Similarly to the optical case, we are presenting in Figure 5 the whole evolution of the resonance location for a TnP with a complete twist angle (360 deg.). As already indicated in Figure 4, we can see that the lowest energy resonances for the untwisted geometry (inset (c) of Figure 4) appear for 4.6 GHz and 5.5 GHz and evolve towards lower energies as the twist angle increases. One relevant aspect that can be extracted from this figure is that, although the resonances always evolve towards a lower energy value, there is a change in the trend. Initially, the frequency decreases roughly as 1/L as expected to fit with the increase of helix lenght (see Equation 2). However, this trend changes at $\alpha \sim 120$ deg.. To shed some light into the change in slope, we refer to the features depicted in the insets (a) and (b) in Figure 5, showing the geometry for twist angles of 360 degrees and 120 degrees respectively. If the structure were made by a single, isolated lobe, at one full loop ($\alpha$=360 deg.) the height of the TnP would match the pitch of the helix, and that would be the first occasion in which one lobe in the base would have another one exactly above. However, our structure is made of three lobes, and Figure 5a, resembles a much more twisted structure, not surprisingly it appears to have three twists. In fact, as seen in Figure 5b, it is at one third of a twist ($\alpha =120$ deg.) when a lobe of the base have another one above.
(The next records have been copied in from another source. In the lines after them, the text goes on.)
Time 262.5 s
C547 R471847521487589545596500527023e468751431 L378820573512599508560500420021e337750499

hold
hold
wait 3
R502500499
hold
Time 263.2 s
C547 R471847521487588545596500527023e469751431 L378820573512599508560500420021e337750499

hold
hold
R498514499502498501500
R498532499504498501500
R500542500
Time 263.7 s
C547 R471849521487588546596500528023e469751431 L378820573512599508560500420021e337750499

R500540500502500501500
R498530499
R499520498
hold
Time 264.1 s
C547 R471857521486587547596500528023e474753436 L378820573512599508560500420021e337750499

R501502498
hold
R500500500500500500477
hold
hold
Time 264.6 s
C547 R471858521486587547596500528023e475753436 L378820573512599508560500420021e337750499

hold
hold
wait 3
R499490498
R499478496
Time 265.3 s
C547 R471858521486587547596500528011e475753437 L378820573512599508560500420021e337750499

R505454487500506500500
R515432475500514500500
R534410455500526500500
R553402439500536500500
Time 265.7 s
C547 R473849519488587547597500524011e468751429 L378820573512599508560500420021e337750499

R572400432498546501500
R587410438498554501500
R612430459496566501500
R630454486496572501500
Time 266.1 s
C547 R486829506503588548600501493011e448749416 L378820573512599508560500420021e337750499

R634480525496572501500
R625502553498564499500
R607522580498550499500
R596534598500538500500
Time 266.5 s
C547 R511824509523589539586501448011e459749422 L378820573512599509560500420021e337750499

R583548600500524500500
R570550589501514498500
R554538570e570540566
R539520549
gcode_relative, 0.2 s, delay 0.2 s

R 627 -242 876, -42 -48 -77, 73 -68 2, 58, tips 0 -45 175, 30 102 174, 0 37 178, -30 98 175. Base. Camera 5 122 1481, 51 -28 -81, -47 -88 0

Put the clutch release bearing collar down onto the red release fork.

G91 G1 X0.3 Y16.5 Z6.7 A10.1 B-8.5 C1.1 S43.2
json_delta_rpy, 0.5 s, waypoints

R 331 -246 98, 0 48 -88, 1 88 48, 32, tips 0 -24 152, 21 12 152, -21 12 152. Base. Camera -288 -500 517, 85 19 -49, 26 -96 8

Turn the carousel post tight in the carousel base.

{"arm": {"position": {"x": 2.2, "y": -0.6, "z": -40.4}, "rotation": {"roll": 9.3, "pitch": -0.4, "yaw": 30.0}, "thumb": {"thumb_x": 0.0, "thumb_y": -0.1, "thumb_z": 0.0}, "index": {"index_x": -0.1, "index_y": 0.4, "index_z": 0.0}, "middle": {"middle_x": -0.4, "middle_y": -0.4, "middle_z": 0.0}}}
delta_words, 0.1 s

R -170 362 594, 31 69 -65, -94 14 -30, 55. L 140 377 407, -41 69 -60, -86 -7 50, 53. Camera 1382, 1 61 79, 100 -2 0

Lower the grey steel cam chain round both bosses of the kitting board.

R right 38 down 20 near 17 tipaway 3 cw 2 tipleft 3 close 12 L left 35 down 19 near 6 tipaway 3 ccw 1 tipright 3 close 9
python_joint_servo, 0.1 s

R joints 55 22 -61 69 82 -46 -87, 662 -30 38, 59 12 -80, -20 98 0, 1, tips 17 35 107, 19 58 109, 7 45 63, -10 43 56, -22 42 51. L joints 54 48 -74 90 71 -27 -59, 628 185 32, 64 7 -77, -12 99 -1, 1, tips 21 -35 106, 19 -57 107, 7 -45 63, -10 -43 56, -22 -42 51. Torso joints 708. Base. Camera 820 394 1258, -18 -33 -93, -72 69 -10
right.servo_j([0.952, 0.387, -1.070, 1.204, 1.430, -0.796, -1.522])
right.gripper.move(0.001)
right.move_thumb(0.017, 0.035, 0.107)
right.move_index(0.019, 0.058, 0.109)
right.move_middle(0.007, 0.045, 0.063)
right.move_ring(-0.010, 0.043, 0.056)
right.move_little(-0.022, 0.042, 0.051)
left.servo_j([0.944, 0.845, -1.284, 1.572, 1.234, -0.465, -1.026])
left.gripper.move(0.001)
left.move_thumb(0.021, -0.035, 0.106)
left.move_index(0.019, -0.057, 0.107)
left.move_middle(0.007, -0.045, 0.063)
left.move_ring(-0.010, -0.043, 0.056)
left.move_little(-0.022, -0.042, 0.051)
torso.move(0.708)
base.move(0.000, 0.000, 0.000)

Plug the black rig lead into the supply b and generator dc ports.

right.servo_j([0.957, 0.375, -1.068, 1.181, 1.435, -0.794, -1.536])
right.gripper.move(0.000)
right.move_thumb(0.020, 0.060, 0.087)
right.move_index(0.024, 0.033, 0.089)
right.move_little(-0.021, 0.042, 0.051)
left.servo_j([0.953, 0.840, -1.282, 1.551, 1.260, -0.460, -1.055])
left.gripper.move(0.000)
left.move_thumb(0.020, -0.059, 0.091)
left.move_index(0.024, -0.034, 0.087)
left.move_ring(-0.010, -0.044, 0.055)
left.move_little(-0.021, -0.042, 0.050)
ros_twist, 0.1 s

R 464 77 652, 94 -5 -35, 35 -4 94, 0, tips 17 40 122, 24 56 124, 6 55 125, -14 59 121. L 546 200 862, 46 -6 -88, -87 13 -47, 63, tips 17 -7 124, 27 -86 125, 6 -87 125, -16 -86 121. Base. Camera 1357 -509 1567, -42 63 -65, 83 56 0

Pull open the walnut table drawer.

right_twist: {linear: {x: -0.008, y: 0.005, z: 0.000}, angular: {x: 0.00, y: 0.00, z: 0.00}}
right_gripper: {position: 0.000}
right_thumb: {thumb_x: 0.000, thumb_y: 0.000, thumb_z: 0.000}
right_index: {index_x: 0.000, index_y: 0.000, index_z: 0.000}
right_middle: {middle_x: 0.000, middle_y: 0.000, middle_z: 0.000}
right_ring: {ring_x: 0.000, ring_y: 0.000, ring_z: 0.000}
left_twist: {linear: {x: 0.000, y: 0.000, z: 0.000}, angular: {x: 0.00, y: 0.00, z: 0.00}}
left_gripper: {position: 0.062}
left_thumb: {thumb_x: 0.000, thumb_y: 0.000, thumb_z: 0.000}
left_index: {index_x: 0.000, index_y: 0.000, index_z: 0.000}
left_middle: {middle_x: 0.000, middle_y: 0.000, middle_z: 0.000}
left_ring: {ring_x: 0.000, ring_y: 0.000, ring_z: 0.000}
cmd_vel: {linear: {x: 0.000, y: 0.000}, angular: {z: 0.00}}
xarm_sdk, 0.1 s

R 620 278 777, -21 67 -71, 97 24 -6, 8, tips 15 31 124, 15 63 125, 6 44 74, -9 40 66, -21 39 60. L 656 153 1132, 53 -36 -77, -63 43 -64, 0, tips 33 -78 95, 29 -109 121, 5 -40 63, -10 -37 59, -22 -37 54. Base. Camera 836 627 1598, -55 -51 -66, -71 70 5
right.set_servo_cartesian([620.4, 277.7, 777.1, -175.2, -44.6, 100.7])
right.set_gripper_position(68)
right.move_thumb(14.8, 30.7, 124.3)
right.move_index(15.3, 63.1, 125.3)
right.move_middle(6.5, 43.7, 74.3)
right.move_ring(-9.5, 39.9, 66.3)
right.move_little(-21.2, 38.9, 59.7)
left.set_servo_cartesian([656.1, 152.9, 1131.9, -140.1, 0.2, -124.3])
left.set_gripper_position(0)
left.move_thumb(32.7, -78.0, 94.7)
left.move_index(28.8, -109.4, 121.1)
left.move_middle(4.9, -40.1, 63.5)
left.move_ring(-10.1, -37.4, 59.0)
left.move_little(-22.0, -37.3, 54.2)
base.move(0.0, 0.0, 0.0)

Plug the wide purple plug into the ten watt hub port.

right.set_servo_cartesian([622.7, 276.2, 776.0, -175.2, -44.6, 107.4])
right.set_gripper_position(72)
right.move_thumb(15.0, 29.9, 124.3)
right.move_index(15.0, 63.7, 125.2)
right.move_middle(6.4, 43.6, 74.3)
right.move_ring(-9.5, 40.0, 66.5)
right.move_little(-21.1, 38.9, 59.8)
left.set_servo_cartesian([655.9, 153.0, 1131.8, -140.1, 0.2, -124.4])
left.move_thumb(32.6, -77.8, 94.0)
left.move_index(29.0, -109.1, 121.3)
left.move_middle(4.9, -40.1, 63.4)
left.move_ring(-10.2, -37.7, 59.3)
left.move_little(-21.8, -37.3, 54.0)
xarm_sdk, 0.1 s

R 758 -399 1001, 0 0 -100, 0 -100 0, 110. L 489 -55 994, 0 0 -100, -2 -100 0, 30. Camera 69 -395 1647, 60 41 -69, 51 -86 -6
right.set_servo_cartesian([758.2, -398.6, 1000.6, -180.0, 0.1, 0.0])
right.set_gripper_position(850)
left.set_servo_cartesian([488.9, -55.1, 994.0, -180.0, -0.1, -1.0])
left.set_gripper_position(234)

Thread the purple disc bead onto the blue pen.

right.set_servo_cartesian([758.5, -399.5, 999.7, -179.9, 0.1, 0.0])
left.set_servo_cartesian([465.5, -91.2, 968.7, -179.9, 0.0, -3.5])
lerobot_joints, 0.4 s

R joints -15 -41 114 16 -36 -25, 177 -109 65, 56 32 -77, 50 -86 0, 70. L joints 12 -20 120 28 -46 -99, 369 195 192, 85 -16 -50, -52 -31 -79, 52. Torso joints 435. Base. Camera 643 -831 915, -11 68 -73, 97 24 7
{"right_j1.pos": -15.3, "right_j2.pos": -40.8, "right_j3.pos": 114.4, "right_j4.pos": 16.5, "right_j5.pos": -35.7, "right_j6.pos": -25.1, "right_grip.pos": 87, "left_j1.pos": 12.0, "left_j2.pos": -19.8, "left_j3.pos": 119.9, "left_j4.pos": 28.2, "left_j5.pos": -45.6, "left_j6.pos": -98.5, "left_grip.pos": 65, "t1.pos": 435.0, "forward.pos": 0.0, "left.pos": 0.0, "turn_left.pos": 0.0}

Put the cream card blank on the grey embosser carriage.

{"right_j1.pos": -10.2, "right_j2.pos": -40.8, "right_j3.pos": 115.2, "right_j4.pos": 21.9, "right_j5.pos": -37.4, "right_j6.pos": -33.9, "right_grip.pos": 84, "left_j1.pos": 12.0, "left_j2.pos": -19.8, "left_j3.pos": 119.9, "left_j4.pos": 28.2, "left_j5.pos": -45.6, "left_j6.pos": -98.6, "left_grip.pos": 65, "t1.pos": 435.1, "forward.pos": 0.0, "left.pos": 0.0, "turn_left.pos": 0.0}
It is then when two effects compete: the resonance trend to decrease in energy due to the growth of L against the resistance due to the upper and lower branches of the TnP.

Eventually, for a very twisted geometry, the resonance should converge to that of a disk shape with a twisted void geometry inside, so compressed that the variation of the angle should have a negligible effect.

3. Discussion and Conclusions

Understanding the origin of these optical and acoustic modes is essential to actually use them in optomechanical systems, where the helicity of light can be use as a design parameter. Towards that end, in this work we have presented a complete study of the optical and acoustic properties of a three-lobed twisted toroidal nanoscale propeller-like structure. The presence of the twist in the TnP is indicated by a red-shift in both its optical and acoustic resonances. This red-shift occurs because the wavelength couples with the effective length of the generative helix, which varies with the twist angle of the TnP. Consequently, the twist angle acts as a tuning structural parameter that influences the nature, intensity (which depends on helicity), and spectral positions of the optical and acoustic resonances. Additionally, the twist present in the TnP leads to new low frequency resonant acoustic modes that are not present in the spectrum of an equivalent untwisted structure. These new acoustic modes appearing at non-zero twisting angles enable a new knob in the engineering of opto-phononic interactions at the nanoscale.